Quelles que soient les opinions que l'on peut avoir sur "la mémoire de l'eau en elle même" ou sur la rigueur des premières expériences publiées, je ne peux considérer que les hésitations et revirements de Nature, le fait d'envoyer une commission d'enquête comprenant un prestidigitateur censé déceler des fraudes volontaires, les refus des autorités hiérarchiques ou scientifiques de prendre en considération les travaux ou de les discuter sérieusement ( pour terminer par la fermeture du laboratoire), les rejets ultérieurs des propositions de publication, etc... représentent une voie normale.

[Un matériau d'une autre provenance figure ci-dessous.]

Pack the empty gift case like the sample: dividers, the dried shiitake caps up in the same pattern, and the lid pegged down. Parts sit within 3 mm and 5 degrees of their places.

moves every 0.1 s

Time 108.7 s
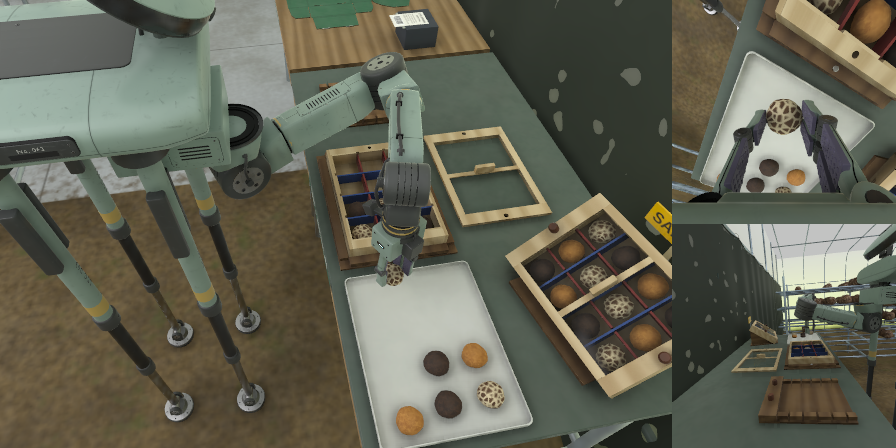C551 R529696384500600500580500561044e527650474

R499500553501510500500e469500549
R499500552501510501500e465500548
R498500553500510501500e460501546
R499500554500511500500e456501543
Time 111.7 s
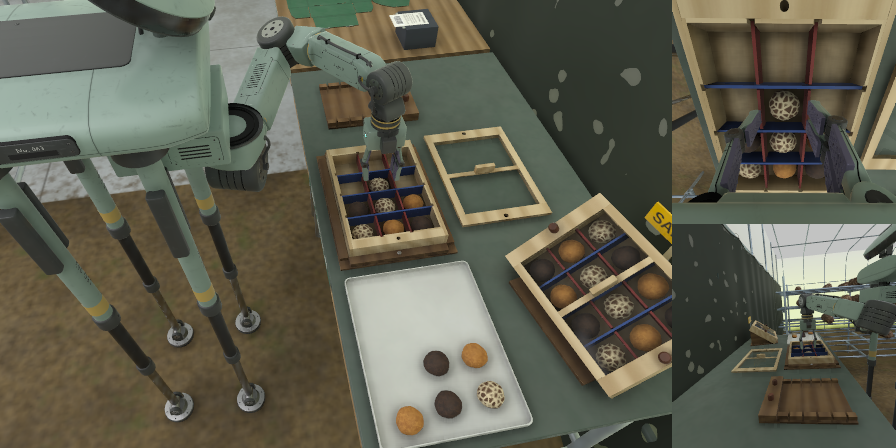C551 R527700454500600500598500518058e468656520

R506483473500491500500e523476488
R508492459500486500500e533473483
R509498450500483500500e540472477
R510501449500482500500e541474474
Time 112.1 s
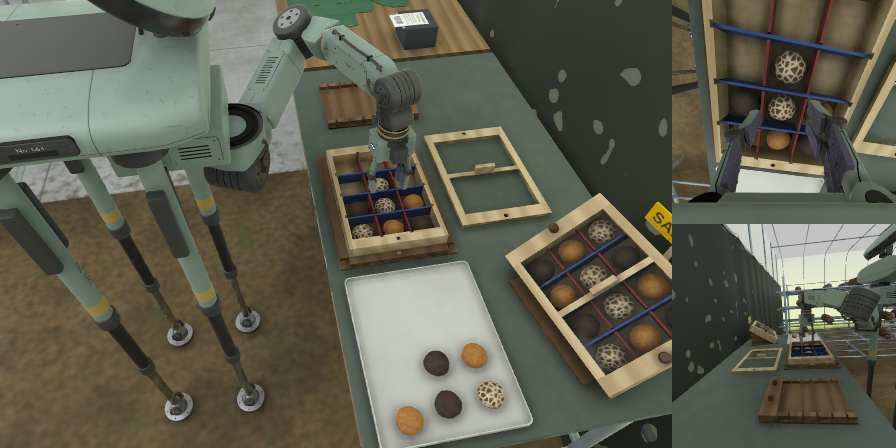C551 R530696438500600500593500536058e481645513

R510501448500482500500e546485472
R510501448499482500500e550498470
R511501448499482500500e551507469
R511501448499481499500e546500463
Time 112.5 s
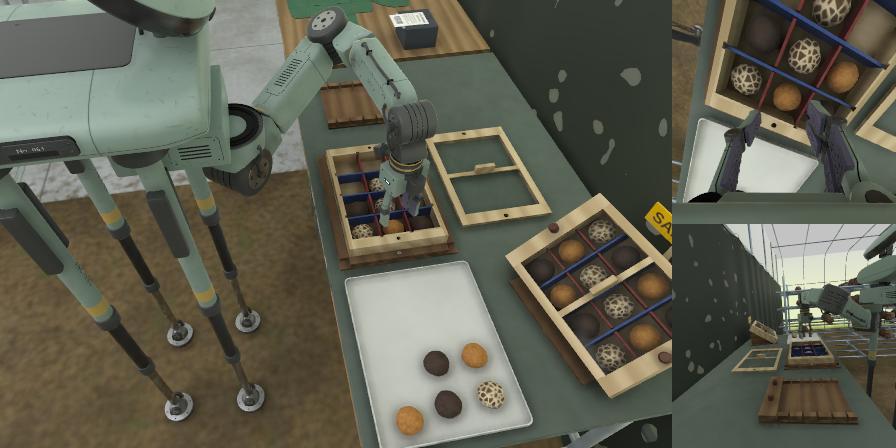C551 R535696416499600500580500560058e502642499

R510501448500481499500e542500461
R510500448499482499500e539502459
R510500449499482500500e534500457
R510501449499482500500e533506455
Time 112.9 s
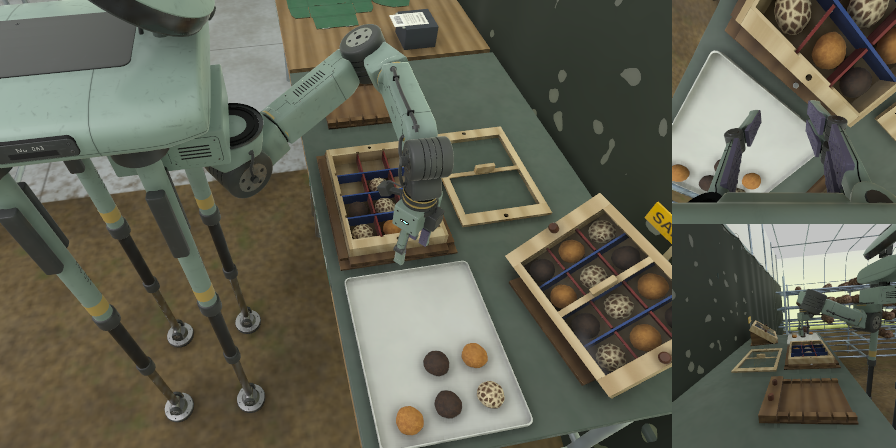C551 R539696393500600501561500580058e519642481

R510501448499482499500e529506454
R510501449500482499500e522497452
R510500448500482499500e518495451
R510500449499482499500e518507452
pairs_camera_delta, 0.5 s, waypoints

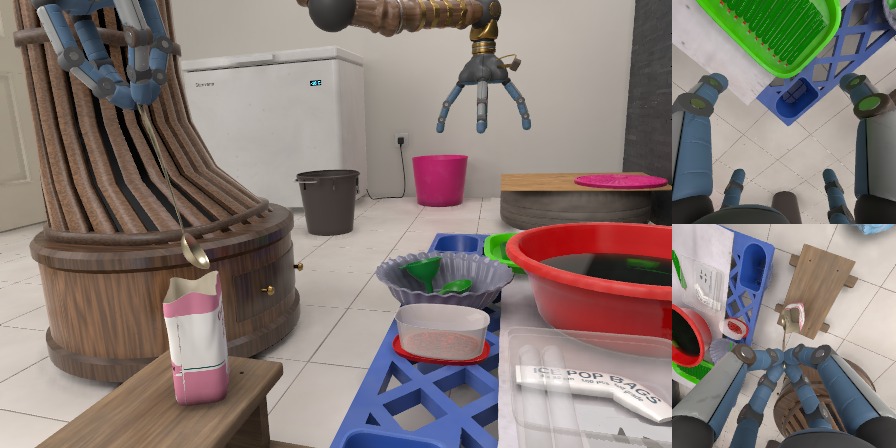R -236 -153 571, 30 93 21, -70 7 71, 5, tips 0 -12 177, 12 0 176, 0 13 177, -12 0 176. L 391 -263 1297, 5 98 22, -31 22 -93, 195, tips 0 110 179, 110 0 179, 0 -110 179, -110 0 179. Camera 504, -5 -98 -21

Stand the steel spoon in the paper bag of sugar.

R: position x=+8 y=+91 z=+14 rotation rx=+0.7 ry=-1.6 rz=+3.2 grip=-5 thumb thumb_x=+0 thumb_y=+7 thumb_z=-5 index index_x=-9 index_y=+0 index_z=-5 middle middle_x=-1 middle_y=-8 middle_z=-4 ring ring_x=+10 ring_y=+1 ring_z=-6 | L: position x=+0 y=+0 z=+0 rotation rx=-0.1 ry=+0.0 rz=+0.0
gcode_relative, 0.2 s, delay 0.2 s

Le filtrage des publications par les pairs (les "referees") est généralement une bonne chose s'agissant de domaines bien établis où il évident que l'on ne peut publier n'importe quoi et où il existe des points de repère clairs (pas toujours toutefois). S'agissant de domaines neufs où l'auteur prétend à une découverte nouvelle mais où l'on n'a pas d'autre argument à lui opposer que "cela ne PEUT être", le jugement a priori des pairs est pernicieux, l'ensemble des pairs véhiculant généralement une "idéologie dominante" basée sur le seul acquis. L'obstruction à la publication, ou pire la suspicion a priori de fraude, s'ils sont des réflexes humains, n'en sont pas moins très dommageables pour l'avancement de la science. Cela d'autant plus que dans le cas qui nous occupe l'auteur était déjà reconnu pour des travaux non contreversés.

L'histoire des sciences abonde de jugements définitifs de grands maîtres dont l'expérience future a montré la témérité, quand ce n'est pas la sottise. Rappelons pour seul exemple que les supras hautes températures étaient avant leur découverte considérées comme une impossiblité par de très hautes personnalités scientifiques...

La voie normale, dans ce type de cas, consisterait à laisser publier, l'auteur et non l'éditeur étant le signataire, et à laisser le soin à la communauté scientifique concernée de DEMONTRER la fausseté des affirmations ou des résultats. Ce n'est pas, à mon avis, la voie qui a été suivie dans cette affaire.